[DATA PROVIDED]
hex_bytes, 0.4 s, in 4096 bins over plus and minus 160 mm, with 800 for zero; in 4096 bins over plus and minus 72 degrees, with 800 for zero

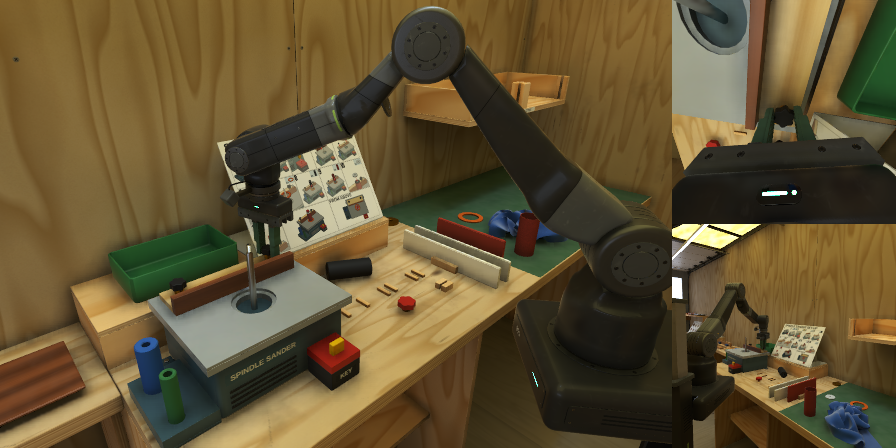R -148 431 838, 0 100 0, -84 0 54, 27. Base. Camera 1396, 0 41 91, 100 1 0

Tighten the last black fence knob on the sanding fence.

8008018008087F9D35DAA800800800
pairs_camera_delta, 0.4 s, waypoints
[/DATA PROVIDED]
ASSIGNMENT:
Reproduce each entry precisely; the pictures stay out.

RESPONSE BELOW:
hex_bytes, 0.4 s, in 4096 bins over plus and minus 160 mm, with 800 for zero; in 4096 bins over plus and minus 72 degrees, with 800 for zero

R -148 431 838, 0 100 0, -84 0 54, 27. Base. Camera 1396, 0 41 91, 100 1 0

Tighten the last black fence knob on the sanding fence.

8008018008087F9D35DAA800800800
pairs_camera_delta, 0.4 s, waypoints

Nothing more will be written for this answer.